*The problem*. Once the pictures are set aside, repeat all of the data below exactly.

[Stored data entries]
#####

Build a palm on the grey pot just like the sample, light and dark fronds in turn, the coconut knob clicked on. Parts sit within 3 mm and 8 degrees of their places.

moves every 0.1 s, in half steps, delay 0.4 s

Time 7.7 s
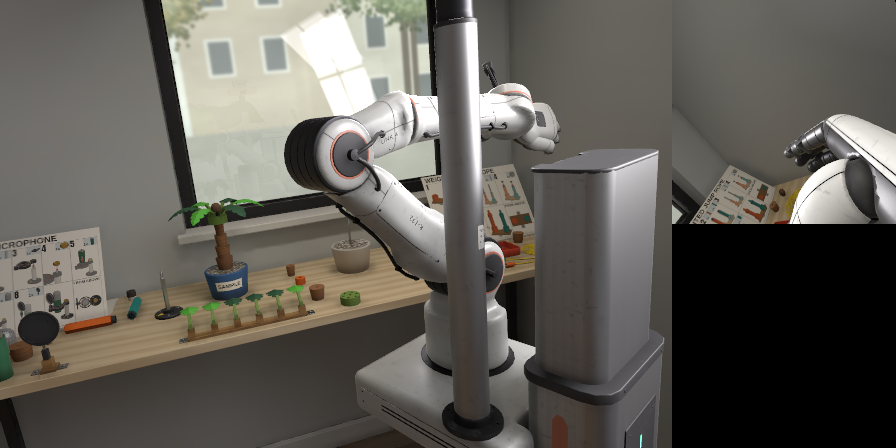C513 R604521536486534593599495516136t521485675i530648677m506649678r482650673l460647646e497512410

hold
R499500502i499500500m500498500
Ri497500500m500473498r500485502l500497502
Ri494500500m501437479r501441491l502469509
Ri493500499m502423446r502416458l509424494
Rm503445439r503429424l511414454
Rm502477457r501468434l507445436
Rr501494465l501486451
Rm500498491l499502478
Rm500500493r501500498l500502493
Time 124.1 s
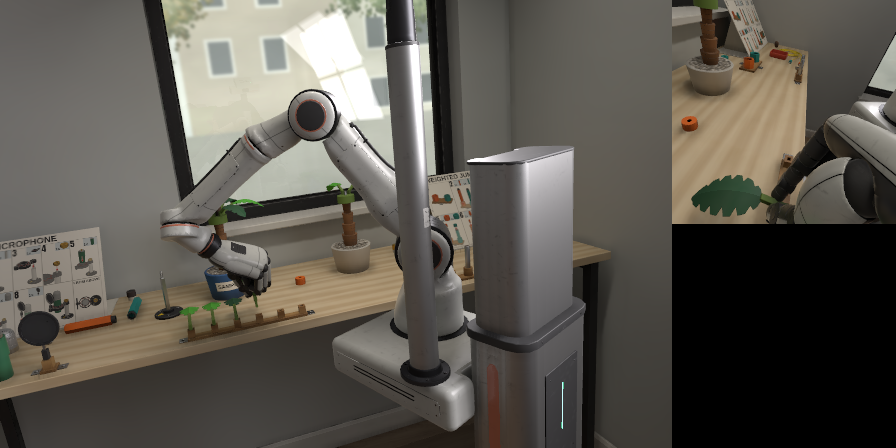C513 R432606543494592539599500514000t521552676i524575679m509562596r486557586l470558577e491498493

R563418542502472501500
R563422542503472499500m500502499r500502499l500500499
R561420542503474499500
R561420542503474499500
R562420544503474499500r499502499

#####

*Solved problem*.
Build a palm on the grey pot just like the sample, light and dark fronds in turn, the coconut knob clicked on. Parts sit within 3 mm and 8 degrees of their places.

moves every 0.1 s, in half steps, delay 0.4 s

Time 7.7 s
C513 R604521536486534593599495516136t521485675i530648677m506649678r482650673l460647646e497512410

hold
R499500502i499500500m500498500
Ri497500500m500473498r500485502l500497502
Ri494500500m501437479r501441491l502469509
Ri493500499m502423446r502416458l509424494
Rm503445439r503429424l511414454
Rm502477457r501468434l507445436
Rr501494465l501486451
Rm500498491l499502478
Rm500500493r501500498l500502493
Time 124.1 s
C513 R432606543494592539599500514000t521552676i524575679m509562596r486557586l470558577e491498493

R563418542502472501500
R563422542503472499500m500502499r500502499l500500499
R561420542503474499500
R561420542503474499500
R562420544503474499500r499502499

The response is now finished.